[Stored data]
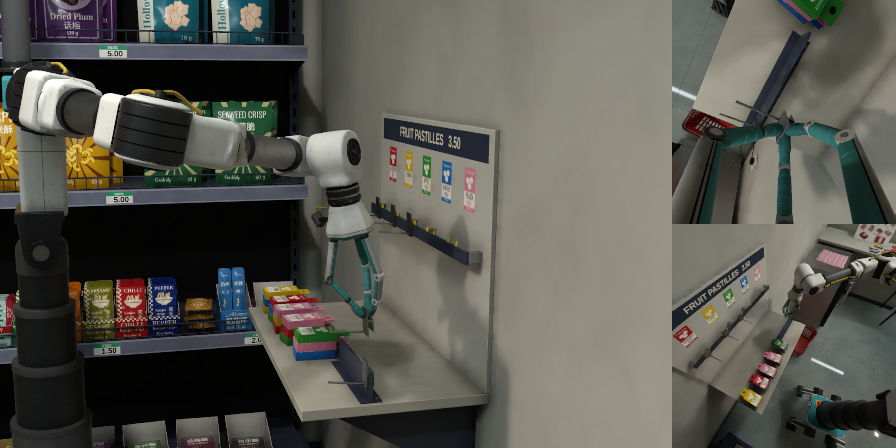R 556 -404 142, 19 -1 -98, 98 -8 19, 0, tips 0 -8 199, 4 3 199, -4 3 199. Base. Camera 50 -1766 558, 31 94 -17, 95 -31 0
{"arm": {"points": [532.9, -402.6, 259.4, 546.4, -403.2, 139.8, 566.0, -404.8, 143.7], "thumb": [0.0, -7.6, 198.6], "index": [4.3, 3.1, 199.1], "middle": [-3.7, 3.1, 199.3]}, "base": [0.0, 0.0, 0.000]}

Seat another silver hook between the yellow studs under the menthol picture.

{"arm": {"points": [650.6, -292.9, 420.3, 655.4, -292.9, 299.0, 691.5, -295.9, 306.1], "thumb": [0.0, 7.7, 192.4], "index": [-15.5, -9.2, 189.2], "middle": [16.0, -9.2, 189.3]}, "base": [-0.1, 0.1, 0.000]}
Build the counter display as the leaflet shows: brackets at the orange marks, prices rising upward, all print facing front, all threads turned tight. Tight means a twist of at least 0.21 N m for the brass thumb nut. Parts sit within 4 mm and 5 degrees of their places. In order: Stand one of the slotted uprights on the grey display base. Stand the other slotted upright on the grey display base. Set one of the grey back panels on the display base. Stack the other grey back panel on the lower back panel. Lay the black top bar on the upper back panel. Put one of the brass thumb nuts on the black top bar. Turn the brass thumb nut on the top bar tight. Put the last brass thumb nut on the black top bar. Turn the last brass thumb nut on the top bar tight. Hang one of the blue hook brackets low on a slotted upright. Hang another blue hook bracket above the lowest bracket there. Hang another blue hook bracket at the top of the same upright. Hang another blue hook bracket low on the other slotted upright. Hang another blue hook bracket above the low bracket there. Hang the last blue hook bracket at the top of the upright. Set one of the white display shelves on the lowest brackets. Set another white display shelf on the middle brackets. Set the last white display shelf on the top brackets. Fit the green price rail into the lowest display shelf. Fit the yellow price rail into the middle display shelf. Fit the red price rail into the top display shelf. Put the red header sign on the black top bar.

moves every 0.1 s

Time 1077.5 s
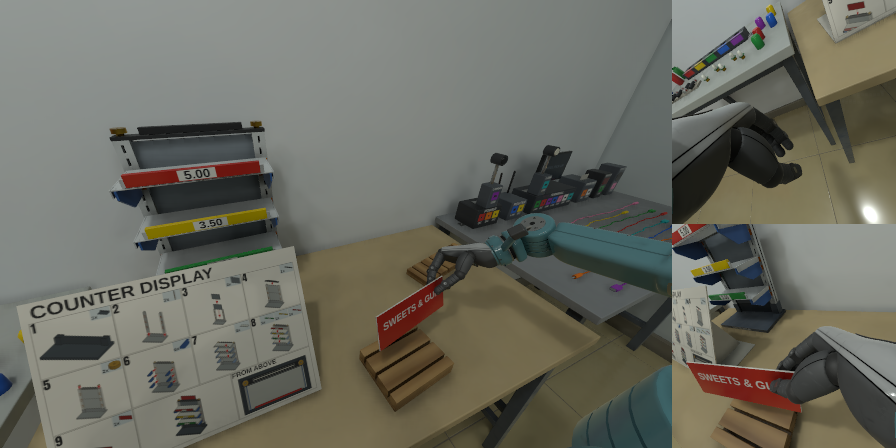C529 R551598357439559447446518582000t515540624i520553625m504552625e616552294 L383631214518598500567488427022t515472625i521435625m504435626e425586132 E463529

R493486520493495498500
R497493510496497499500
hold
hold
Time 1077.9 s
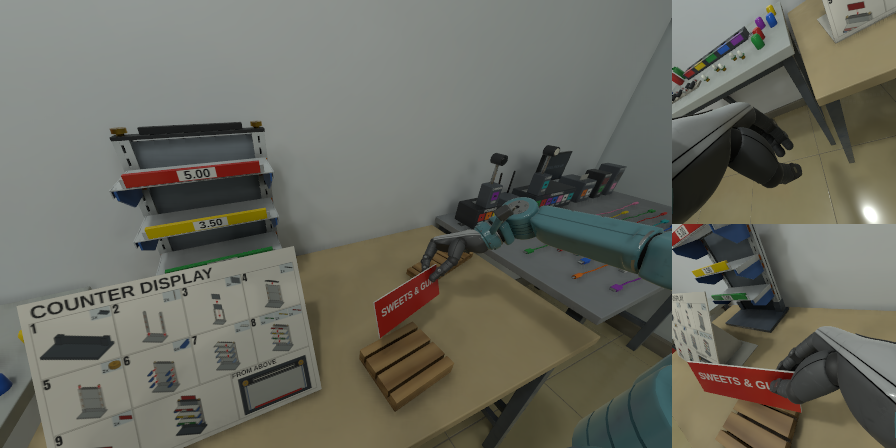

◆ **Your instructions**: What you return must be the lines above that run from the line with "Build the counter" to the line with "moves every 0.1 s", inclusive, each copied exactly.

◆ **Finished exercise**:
Build the counter display as the leaflet shows: brackets at the orange marks, prices rising upward, all print facing front, all threads turned tight. Tight means a twist of at least 0.21 N m for the brass thumb nut. Parts sit within 4 mm and 5 degrees of their places. In order: Stand one of the slotted uprights on the grey display base. Stand the other slotted upright on the grey display base. Set one of the grey back panels on the display base. Stack the other grey back panel on the lower back panel. Lay the black top bar on the upper back panel. Put one of the brass thumb nuts on the black top bar. Turn the brass thumb nut on the top bar tight. Put the last brass thumb nut on the black top bar. Turn the last brass thumb nut on the top bar tight. Hang one of the blue hook brackets low on a slotted upright. Hang another blue hook bracket above the lowest bracket there. Hang another blue hook bracket at the top of the same upright. Hang another blue hook bracket low on the other slotted upright. Hang another blue hook bracket above the low bracket there. Hang the last blue hook bracket at the top of the upright. Set one of the white display shelves on the lowest brackets. Set another white display shelf on the middle brackets. Set the last white display shelf on the top brackets. Fit the green price rail into the lowest display shelf. Fit the yellow price rail into the middle display shelf. Fit the red price rail into the top display shelf. Put the red header sign on the black top bar.

moves every 0.1 s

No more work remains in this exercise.